While she prefers to focus on the positives of the sport, Rooney doesn't shy away from talking about the recent Nick D'Arcy-Simon Cowley incident that cast a shadow over swimming's cleanskin image and torpedoed D'Arcy's Olympic dreams.
"It's such a catch 22. I feel really, really bad for Nick, because the Olympics rock around once every four years and some only have one shot at it. But, on the other side of the coin, we need to uphold that tradition of not standing for something that puts a black mark against our sport. So many other sports deal with it on a weekly or monthly basis. I think that when swimming is in the spotlight for all the wrong reasons, it needs to be dealt with.
"Simon Cowley has been a very good friend for years. He's the most placid, non-confrontational, non-aggressive person I've ever met. I know there are two sides to every story, but I can't see Simon ever being involved in something that would warrant action."
Rooney has seen Cowley since the altercation, during which he sustained serious injuries to his face that required reconstructive surgery. He was in pain, she says, and "aching for a steak". "He's going well. You wouldn't be able to tell by looking at his face, but when I had dinner with him, he still had his mouth wired shut. That was six weeks later."
Meanwhile, back on TV, Rooney has just finished filming Battlefronts, a lifestyle show in which two teams go head-to-head converting two front yards in eight hours with a $10,000 budget. She admits she knew little about gardening when hosting the show, which involved 20-hour days and left little time for her new boyfriend, media executive Hamish McLachlan.
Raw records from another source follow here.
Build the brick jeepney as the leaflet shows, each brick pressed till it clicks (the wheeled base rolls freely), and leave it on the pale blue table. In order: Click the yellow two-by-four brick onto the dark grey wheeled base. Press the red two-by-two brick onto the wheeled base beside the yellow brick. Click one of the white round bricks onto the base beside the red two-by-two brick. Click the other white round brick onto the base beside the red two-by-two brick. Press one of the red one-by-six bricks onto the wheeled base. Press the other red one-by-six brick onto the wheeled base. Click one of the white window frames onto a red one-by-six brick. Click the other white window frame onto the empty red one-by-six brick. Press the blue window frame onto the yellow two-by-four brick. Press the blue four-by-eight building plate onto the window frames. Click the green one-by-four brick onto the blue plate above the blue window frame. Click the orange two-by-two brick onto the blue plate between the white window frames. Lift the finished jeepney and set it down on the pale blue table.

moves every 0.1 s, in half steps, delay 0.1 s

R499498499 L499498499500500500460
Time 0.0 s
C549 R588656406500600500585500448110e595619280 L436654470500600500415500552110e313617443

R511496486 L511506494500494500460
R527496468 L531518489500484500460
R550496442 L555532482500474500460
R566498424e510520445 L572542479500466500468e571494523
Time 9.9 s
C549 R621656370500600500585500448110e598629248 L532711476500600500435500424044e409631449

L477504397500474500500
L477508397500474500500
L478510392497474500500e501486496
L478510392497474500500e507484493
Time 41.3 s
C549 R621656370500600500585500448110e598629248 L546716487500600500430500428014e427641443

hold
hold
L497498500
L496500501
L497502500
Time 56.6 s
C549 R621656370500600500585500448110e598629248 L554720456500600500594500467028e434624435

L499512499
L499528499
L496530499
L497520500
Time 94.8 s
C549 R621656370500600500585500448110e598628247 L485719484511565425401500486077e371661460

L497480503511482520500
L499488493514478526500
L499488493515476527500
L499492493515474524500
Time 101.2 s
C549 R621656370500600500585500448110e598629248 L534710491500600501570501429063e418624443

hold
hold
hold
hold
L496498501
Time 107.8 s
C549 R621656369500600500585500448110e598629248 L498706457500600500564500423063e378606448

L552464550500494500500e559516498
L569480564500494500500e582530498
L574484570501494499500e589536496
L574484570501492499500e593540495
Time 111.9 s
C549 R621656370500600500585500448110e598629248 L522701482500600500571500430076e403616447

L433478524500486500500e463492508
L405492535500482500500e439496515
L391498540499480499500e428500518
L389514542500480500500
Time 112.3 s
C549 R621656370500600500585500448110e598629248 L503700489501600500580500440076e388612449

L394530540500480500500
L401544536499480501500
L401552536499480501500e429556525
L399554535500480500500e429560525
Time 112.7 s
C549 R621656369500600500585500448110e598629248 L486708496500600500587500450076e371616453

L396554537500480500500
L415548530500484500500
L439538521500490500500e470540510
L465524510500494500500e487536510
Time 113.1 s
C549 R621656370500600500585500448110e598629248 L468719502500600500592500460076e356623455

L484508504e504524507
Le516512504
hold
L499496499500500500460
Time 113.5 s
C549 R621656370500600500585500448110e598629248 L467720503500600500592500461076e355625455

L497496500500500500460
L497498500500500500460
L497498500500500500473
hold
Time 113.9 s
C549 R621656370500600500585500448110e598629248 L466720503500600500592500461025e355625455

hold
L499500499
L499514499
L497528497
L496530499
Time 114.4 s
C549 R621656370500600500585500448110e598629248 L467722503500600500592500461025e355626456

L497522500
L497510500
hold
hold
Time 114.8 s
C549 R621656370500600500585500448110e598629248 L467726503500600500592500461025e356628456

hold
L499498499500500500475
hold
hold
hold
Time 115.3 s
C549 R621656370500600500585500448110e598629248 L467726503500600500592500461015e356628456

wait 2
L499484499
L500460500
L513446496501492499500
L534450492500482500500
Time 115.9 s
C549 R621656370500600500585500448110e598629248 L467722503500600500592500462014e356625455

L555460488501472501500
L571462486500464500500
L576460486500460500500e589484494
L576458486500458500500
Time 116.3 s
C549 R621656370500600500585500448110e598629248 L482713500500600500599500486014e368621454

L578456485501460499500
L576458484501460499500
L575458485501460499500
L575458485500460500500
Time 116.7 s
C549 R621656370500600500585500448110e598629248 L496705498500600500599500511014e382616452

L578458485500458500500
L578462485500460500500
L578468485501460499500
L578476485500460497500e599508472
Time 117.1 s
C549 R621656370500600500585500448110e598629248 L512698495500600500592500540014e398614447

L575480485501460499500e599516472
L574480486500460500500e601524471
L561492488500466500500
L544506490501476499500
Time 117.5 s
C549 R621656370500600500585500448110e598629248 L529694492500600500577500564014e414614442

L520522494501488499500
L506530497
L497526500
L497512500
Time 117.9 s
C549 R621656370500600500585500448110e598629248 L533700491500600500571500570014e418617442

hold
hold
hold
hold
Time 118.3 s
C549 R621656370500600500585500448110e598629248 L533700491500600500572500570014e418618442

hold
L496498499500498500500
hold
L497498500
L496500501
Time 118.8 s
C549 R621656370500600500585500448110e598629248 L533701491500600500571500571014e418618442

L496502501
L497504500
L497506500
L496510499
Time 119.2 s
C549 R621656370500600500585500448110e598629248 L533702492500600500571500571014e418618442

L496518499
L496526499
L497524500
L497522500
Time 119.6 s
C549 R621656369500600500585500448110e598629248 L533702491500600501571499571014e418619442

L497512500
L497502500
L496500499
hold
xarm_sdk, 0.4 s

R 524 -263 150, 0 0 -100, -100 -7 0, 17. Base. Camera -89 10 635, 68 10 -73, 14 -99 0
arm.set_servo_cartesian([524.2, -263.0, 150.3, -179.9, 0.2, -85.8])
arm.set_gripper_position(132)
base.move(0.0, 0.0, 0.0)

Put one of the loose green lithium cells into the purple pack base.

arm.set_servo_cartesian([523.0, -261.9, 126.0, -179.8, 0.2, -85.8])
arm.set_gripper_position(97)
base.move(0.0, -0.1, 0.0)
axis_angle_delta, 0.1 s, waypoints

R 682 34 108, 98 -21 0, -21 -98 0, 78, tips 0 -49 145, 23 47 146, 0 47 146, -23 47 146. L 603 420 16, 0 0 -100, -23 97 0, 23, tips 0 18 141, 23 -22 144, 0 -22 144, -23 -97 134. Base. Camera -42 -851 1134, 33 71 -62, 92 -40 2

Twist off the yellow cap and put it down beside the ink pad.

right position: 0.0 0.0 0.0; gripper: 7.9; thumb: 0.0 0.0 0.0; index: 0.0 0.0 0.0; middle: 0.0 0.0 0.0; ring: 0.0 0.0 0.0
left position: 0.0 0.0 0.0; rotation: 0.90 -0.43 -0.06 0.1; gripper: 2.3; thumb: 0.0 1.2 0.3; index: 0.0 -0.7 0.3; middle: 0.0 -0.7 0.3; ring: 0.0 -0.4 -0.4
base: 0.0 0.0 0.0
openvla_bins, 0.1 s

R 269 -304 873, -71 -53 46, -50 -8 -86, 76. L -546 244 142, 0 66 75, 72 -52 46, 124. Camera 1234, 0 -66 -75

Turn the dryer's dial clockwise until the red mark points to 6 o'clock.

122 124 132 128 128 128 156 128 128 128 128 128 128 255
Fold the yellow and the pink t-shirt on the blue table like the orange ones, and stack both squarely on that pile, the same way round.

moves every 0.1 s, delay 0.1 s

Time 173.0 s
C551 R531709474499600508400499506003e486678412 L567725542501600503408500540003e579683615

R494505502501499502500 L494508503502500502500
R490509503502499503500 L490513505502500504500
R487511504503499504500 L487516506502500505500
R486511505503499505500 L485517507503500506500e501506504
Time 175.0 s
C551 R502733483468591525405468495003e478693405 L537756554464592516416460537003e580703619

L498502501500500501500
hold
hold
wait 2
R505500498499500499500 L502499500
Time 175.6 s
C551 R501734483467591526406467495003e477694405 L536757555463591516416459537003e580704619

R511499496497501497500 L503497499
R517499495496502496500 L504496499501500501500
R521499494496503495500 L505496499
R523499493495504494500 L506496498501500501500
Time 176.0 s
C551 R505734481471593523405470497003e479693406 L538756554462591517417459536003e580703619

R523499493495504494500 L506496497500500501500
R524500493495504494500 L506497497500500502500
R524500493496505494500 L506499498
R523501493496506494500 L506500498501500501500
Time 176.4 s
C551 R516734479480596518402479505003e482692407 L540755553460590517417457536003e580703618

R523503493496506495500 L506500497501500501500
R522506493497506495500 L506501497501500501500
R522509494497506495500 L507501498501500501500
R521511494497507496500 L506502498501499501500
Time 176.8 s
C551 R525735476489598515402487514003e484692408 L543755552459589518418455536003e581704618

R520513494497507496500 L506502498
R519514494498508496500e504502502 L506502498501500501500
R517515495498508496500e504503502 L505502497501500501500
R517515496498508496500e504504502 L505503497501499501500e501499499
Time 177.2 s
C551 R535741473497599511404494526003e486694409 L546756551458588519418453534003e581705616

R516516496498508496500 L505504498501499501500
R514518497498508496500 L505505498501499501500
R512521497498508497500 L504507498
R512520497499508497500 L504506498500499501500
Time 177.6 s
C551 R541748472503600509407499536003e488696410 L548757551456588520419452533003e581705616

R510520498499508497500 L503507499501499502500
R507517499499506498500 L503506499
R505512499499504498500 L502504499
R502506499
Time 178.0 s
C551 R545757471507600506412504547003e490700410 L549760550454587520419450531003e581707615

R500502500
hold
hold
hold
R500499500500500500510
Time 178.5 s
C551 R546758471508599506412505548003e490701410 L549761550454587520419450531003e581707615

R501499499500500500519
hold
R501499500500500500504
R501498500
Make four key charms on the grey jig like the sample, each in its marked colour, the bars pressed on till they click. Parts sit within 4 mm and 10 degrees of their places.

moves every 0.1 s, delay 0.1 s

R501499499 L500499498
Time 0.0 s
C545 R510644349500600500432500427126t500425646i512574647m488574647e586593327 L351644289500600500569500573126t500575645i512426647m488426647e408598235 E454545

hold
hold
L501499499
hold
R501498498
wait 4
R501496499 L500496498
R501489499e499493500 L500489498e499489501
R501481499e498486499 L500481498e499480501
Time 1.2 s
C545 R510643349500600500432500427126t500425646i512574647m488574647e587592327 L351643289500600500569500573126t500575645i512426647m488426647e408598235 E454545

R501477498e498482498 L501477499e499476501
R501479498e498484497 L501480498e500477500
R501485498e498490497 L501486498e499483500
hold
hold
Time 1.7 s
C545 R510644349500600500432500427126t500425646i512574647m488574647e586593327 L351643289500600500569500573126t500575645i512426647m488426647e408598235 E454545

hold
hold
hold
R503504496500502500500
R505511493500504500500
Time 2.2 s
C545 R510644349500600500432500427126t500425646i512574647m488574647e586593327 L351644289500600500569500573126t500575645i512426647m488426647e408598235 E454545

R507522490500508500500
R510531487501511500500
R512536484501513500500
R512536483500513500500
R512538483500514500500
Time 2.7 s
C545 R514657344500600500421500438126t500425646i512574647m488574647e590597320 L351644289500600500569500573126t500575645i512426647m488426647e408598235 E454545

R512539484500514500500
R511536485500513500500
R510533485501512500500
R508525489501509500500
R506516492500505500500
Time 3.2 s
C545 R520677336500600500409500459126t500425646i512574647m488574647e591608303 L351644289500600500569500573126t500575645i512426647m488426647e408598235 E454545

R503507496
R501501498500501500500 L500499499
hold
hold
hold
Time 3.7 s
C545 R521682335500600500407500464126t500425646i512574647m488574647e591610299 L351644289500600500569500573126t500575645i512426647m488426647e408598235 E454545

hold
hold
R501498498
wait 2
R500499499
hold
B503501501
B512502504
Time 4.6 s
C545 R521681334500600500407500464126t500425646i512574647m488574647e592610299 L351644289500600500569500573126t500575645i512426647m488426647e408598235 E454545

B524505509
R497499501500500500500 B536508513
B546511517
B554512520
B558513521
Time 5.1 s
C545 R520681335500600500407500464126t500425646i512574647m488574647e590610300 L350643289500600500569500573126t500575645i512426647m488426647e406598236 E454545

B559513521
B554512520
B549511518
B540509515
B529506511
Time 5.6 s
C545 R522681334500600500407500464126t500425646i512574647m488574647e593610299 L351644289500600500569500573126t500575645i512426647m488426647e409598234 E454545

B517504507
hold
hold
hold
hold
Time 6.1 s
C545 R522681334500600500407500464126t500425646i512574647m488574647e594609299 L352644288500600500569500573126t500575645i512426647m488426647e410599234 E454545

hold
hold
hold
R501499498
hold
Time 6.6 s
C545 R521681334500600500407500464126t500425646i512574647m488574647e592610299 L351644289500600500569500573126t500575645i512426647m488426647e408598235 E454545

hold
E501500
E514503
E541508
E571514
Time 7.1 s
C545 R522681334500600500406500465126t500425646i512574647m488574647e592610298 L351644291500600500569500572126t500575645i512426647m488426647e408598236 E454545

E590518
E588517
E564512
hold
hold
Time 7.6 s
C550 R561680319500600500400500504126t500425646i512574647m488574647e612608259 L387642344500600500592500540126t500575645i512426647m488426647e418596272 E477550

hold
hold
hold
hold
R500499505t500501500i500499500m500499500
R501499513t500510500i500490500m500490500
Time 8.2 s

The couple met not long after Rooney broke up with fellow Olympian Patrick Murphy, with whom she lived in Port Melbourne. Rooney and McLachlan (who dated Nine's Livinia Nixon for four years) co-hosted an event for the Lort Smith Animal Hospital last November. They had their first date at the end of December, when McLachlan invited her to a family barbecue at his brother's house. And that's all she'll say. Sort of.
"I'm a very private person, that's about as far as I'll go but, so far, it's all going very well," Rooney says, flushing with embarrassment. Then, almost apologetically, she adds: "I love a love story as much as anyone else but, at the end of the day, I think we put enough pressure on relationships ourselves and there's enough pressure on them to survive from our inner circle, without (adding) pressure outwardly. I can't wait to bare all in a tell-all interview about the love of my life and when I'm planning on getting married and all of that, one day. Until then, I guess you'll have to wait and see how it goes."